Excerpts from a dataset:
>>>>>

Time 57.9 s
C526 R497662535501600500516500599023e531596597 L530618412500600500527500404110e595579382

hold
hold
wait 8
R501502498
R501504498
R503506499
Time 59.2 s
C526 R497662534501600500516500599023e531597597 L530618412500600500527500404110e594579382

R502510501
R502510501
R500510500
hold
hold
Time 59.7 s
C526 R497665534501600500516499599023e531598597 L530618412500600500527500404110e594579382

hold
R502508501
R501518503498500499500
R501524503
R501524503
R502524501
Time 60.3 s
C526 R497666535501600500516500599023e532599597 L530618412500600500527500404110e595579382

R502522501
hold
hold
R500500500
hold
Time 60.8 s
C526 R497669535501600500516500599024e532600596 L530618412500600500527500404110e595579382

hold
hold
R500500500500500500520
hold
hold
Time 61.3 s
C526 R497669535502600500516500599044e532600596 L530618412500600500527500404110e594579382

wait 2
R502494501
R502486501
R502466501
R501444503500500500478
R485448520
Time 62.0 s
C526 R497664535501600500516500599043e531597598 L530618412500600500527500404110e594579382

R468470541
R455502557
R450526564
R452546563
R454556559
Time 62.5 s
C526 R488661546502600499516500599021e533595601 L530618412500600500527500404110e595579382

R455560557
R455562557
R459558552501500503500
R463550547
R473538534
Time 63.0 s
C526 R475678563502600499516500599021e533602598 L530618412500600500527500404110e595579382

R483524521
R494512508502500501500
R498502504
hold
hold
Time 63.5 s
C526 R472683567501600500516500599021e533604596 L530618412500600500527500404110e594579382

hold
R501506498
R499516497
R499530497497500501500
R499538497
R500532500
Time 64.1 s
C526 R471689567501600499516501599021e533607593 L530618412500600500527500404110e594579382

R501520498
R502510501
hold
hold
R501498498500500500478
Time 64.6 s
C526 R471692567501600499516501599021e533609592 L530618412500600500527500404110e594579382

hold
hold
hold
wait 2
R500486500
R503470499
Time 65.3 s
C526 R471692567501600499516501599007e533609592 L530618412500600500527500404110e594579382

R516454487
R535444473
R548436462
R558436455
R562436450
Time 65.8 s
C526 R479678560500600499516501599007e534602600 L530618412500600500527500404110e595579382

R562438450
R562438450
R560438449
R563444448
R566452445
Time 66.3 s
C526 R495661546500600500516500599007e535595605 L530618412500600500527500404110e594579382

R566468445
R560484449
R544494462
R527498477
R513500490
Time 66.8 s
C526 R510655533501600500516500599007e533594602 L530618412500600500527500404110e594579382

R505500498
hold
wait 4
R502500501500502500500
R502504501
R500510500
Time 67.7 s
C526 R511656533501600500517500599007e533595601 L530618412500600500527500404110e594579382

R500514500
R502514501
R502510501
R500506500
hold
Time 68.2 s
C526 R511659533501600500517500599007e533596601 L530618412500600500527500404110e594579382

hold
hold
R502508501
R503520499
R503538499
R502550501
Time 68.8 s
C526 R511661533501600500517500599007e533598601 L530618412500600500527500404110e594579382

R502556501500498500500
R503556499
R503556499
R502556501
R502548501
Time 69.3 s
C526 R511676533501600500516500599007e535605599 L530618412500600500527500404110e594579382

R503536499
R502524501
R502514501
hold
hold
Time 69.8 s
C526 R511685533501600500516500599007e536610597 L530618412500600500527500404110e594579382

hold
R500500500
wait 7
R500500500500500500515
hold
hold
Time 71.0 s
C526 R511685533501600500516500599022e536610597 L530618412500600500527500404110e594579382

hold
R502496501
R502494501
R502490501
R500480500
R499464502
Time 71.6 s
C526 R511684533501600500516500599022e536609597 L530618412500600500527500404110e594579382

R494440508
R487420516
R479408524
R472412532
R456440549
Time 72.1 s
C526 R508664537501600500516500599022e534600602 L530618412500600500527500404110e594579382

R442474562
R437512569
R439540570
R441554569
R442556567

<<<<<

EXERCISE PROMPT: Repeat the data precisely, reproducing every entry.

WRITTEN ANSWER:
Time 57.9 s
C526 R497662535501600500516500599023e531596597 L530618412500600500527500404110e595579382

hold
hold
wait 8
R501502498
R501504498
R503506499
Time 59.2 s
C526 R497662534501600500516500599023e531597597 L530618412500600500527500404110e594579382

R502510501
R502510501
R500510500
hold
hold
Time 59.7 s
C526 R497665534501600500516499599023e531598597 L530618412500600500527500404110e594579382

hold
R502508501
R501518503498500499500
R501524503
R501524503
R502524501
Time 60.3 s
C526 R497666535501600500516500599023e532599597 L530618412500600500527500404110e595579382

R502522501
hold
hold
R500500500
hold
Time 60.8 s
C526 R497669535501600500516500599024e532600596 L530618412500600500527500404110e595579382

hold
hold
R500500500500500500520
hold
hold
Time 61.3 s
C526 R497669535502600500516500599044e532600596 L530618412500600500527500404110e594579382

wait 2
R502494501
R502486501
R502466501
R501444503500500500478
R485448520
Time 62.0 s
C526 R497664535501600500516500599043e531597598 L530618412500600500527500404110e594579382

R468470541
R455502557
R450526564
R452546563
R454556559
Time 62.5 s
C526 R488661546502600499516500599021e533595601 L530618412500600500527500404110e595579382

R455560557
R455562557
R459558552501500503500
R463550547
R473538534
Time 63.0 s
C526 R475678563502600499516500599021e533602598 L530618412500600500527500404110e595579382

R483524521
R494512508502500501500
R498502504
hold
hold
Time 63.5 s
C526 R472683567501600500516500599021e533604596 L530618412500600500527500404110e594579382

hold
R501506498
R499516497
R499530497497500501500
R499538497
R500532500
Time 64.1 s
C526 R471689567501600499516501599021e533607593 L530618412500600500527500404110e594579382

R501520498
R502510501
hold
hold
R501498498500500500478
Time 64.6 s
C526 R471692567501600499516501599021e533609592 L530618412500600500527500404110e594579382

hold
hold
hold
wait 2
R500486500
R503470499
Time 65.3 s
C526 R471692567501600499516501599007e533609592 L530618412500600500527500404110e594579382

R516454487
R535444473
R548436462
R558436455
R562436450
Time 65.8 s
C526 R479678560500600499516501599007e534602600 L530618412500600500527500404110e595579382

R562438450
R562438450
R560438449
R563444448
R566452445
Time 66.3 s
C526 R495661546500600500516500599007e535595605 L530618412500600500527500404110e594579382

R566468445
R560484449
R544494462
R527498477
R513500490
Time 66.8 s
C526 R510655533501600500516500599007e533594602 L530618412500600500527500404110e594579382

R505500498
hold
wait 4
R502500501500502500500
R502504501
R500510500
Time 67.7 s
C526 R511656533501600500517500599007e533595601 L530618412500600500527500404110e594579382

R500514500
R502514501
R502510501
R500506500
hold
Time 68.2 s
C526 R511659533501600500517500599007e533596601 L530618412500600500527500404110e594579382

hold
hold
R502508501
R503520499
R503538499
R502550501
Time 68.8 s
C526 R511661533501600500517500599007e533598601 L530618412500600500527500404110e594579382

R502556501500498500500
R503556499
R503556499
R502556501
R502548501
Time 69.3 s
C526 R511676533501600500516500599007e535605599 L530618412500600500527500404110e594579382

R503536499
R502524501
R502514501
hold
hold
Time 69.8 s
C526 R511685533501600500516500599007e536610597 L530618412500600500527500404110e594579382

hold
R500500500
wait 7
R500500500500500500515
hold
hold
Time 71.0 s
C526 R511685533501600500516500599022e536610597 L530618412500600500527500404110e594579382

hold
R502496501
R502494501
R502490501
R500480500
R499464502
Time 71.6 s
C526 R511684533501600500516500599022e536609597 L530618412500600500527500404110e594579382

R494440508
R487420516
R479408524
R472412532
R456440549
Time 72.1 s
C526 R508664537501600500516500599022e534600602 L530618412500600500527500404110e594579382

R442474562
R437512569
R439540570
R441554569
R442556567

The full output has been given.